JANA Partners LLC Announces Intention to Vote Against Houston Exploration's Board and Encourages Other Shareholders to Join The
24 Abril 2006 - 7:30AM
PR Newswire (US)
NEW YORK, April 24 /PRNewswire/ -- JANA Partners LLC ("JANA"),
following up on its public call for the Board of Directors of The
Houston Exploration Company ("Houston Exploration" or the
"Company") (NYSE:THX) to immediately take steps to maximize
shareholder value, announced today that it intended to withhold its
vote for the Company's directors at the Company's annual meeting of
shareholders, to be held on Friday, April 28, 2006, and encouraged
other shareholders to do the same. JANA is a $5 billion hedge fund
with offices in New York and San Francisco and is the beneficial
owner of approximately 9% of the outstanding shares of Houston
Exploration. "This week's annual meeting offers the chance to put
directors on notice that shareholders are keenly focused on the
Board's next steps and to warn them of the consequences of
squandering the opportunity they presently have to deliver the
highest possible returns to their shareholders," stated JANA
Managing Partner Barry Rosenstein today in an open letter to the
Company's shareholders. Mr. Rosenstein encouraged Houston
Exploration shareholders to send this message to the Board by
selecting the "WITHHOLD ALL NOMINEES" option in the "Directors"

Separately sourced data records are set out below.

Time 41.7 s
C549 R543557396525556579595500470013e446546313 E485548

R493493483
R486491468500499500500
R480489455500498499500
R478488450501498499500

section of the paper or electronic proxy card delivered to
shareholders by the Company in connection with this week's annual
meeting or to make such elections by telephone. He also noted that
proxies would need to be returned prior to the Friday, April 28,
2006 meeting date and that all shareholders of record as of March
9, 2006 were eligible to vote, and further pointed out that
shareholders who have already voted could change their vote simply
by submitting a new proxy prior to Friday's meeting. On April 10,
2006, the Company announced the sale of certain Gulf of Mexico
offshore assets for $590 million, and has indicated that it may use
much of the proceeds to pursue new acquisitions and repay debt. In
a letter sent last week to the Board, Mr. Rosenstein described such
actions as far less beneficial to shareholders than using these
proceeds plus additional leverage to undertake a substantial share
repurchase, and added that new acquisitions would likely destroy
value given the execution risk associated with them and the
Company's history of underperformance. Mr. Rosenstein noted today
that following last week's letter he had received a cursory
response from the Board which he compared to a "form letter" and
which reiterated the Board's intention to repurchase only $200
million of stock. "The Board's response to our analysis on how best
to maximize value however has been unsatisfactory in every way and
evidences a shocking disregard for the pursuit of shareholder
value," Mr. Rosenstein said in today's letter. "Rather than
committing to seeking the highest possible return for shareholders,
the Board appears intent on following a plan which we believe is
certain to deliver lower returns for shareholders than a
significant share repurchase. Furthermore, the members of the Board
appear to feel no obligation to make any real attempt to offer a
coherent explanation for their unwillingness to deviate from this
course." "The Board has a fiduciary duty to its shareholders do to
more than mouth empty phrases and platitudes as they proceed
blindly with plans which are all but guaranteed to squander
shareholder assets," he continued. "However, the Board appears to
feel that because the issue regarding the use of the Gulf of Mexico
proceeds has arisen shortly before the annual meeting, at which
they are running unopposed, they are free to pay lip service to
demands that they pursue value maximization." Mr. Rosenstein also
noted that Houston Exploration's bylaws require a shareholder
seeking to nominate new directors to notify the Company almost six
months in advance of this year's meeting, a requirement which he
called "clearly at odds with any reasonable notion of good
corporate governance". In a situation such as the present one he
noted, where the announcement of the Gulf of Mexico sale occurred
well after the passage of this deadline, the Board effectively had
the ability to take actions clearly contrary to shareholder
interests without challenge from shareholders until the following
year's meeting. "For these reasons, we are encouraging all Houston
Exploration shareholders to send a message to the Board that they
must not squander the proceeds of the Gulf of Mexico sale, assets
which belong to the shareholders, on value-destroying acquisitions,
and that they must instead put this money to work for shareholders
through a significant share repurchase," Mr. Rosenstein concluded.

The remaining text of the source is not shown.